To illustrate, suppose I have a fair six sided die. I roll the die ten times, and I might get the sample $$\{1, 3, 1, 6, 4, 3, 2, 5, 4, 5 \}.$$ If I roll the die $$100$$ times, I can continue to get any number between $$1$$ and $$6$$ inclusive. It doesn't matter how many times I roll the die; these numbers will occur with approximately equal frequency.

But now, suppose I decide to take the arithmetic mean of the ten rolls. I get $$\bar x = 3.4$$. If I roll the die another ten times, I might get $$\bar x = 3.7$$, and so forth. The variability of this mean value I am calculating depends on the number of observations in the sample--the sample size, and this is the variability that is used when computing the confidence interval. We call this the standard error of the sample mean (and in practice, abbreviated somewhat imprecisely as "standard error" or "SE").
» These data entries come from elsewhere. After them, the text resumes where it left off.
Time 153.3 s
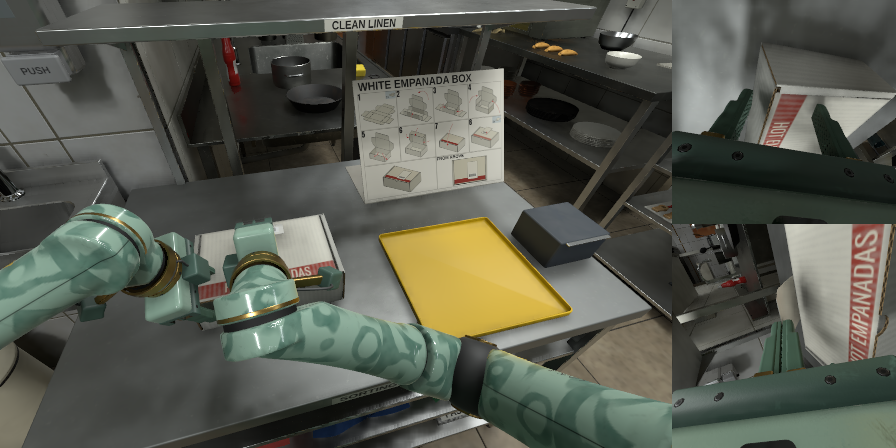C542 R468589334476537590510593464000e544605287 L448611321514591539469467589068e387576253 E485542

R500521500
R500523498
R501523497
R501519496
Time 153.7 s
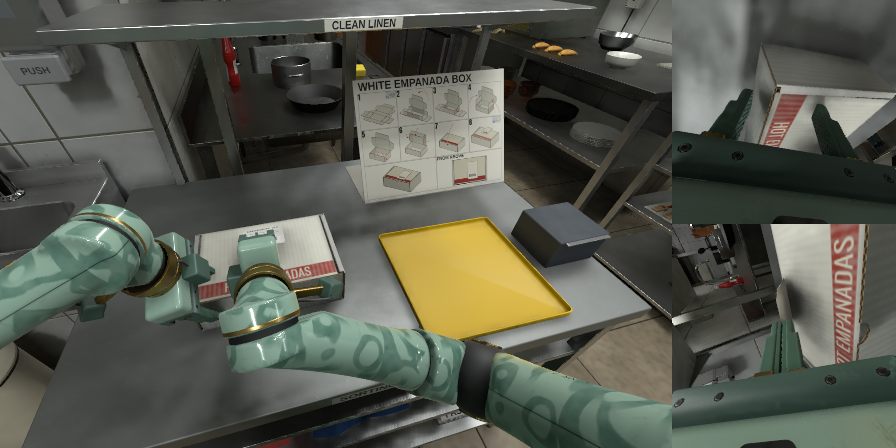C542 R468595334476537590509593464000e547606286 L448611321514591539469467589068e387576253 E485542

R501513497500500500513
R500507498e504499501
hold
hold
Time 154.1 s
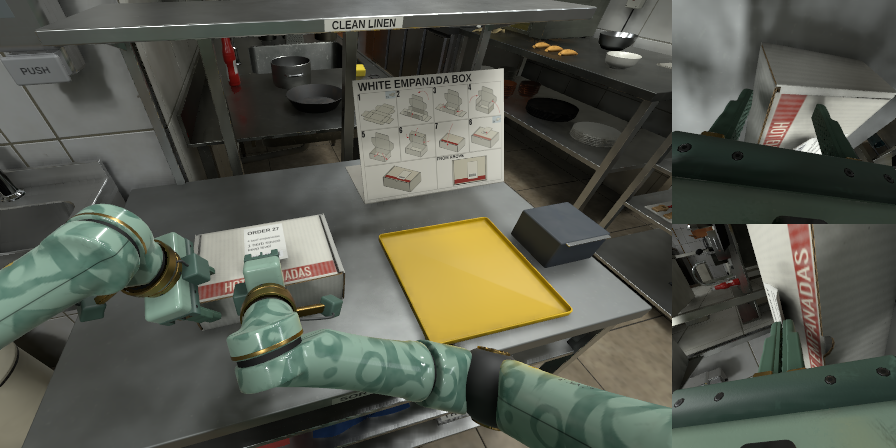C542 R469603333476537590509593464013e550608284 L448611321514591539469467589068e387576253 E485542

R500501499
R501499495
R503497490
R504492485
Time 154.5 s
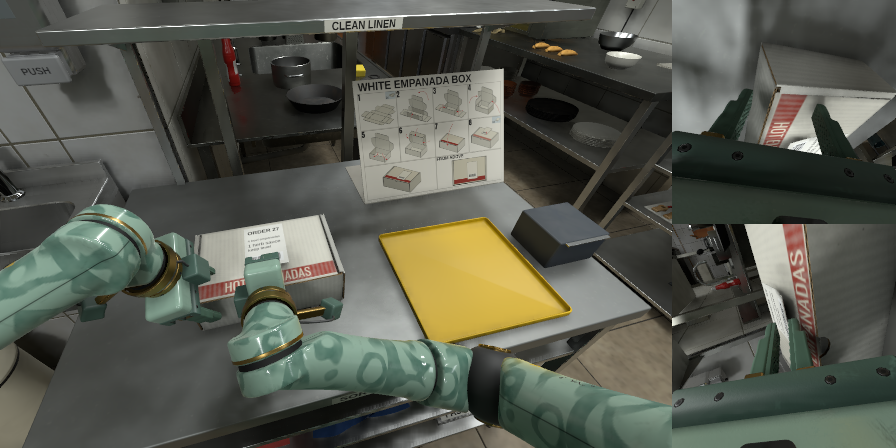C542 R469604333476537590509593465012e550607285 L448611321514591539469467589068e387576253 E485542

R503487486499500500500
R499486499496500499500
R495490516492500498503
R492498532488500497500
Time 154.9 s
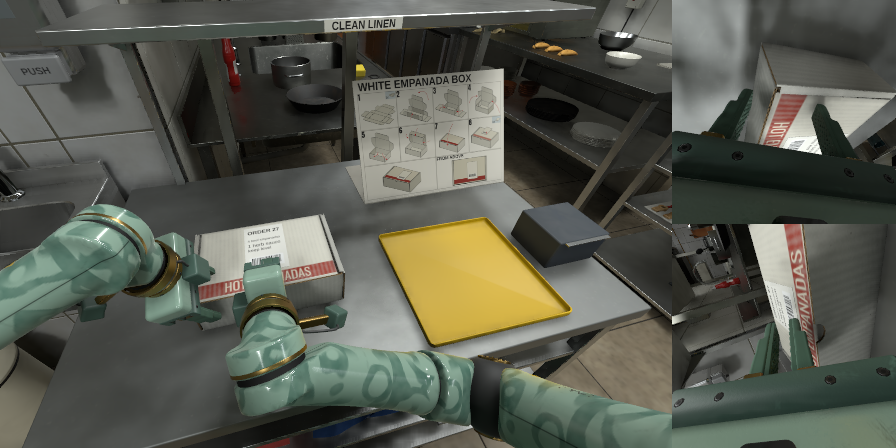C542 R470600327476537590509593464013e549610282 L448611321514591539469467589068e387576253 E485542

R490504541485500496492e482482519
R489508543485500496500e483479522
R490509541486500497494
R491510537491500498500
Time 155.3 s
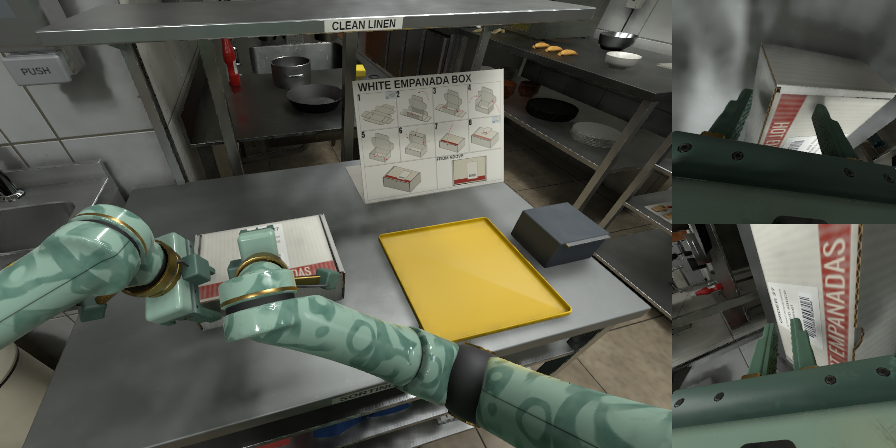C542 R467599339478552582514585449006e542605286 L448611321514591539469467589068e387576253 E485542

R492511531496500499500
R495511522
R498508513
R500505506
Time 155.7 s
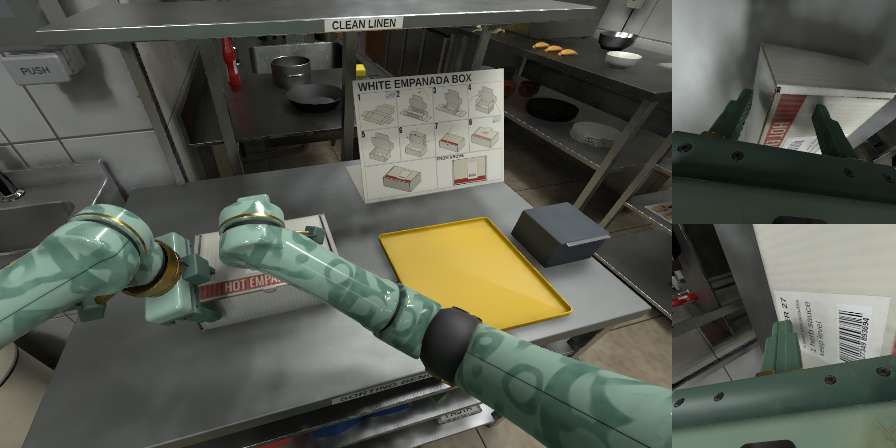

Why is this the case? Well, back to the die example, ask yourself what it would take for $$\bar x = 1$$ for a sample of size $$n = 10$$. For the sample mean to equal $$1$$, every single observation would need to be $$1$$. If any die roll is not $$1$$, the mean would exceed $$1$$. So clearly, this has a probability of only $$1/6^{10} \approx 1.65 \times 10^{-8}$$ of occurring. But for a value like $$\bar x = 3$$, there are many more ways for the sample to give you such a mean. This fact is related to what is sometimes referred to as the "law of large numbers."

So, when we are calculating an interval estimate for a parameter, what we are doing is in essence constructing a statistic from a sampling distribution, rather than the distribution for the observations from which the sample is taken. The standard deviation of the sampling distribution of the sample mean is the standard error of the sample mean.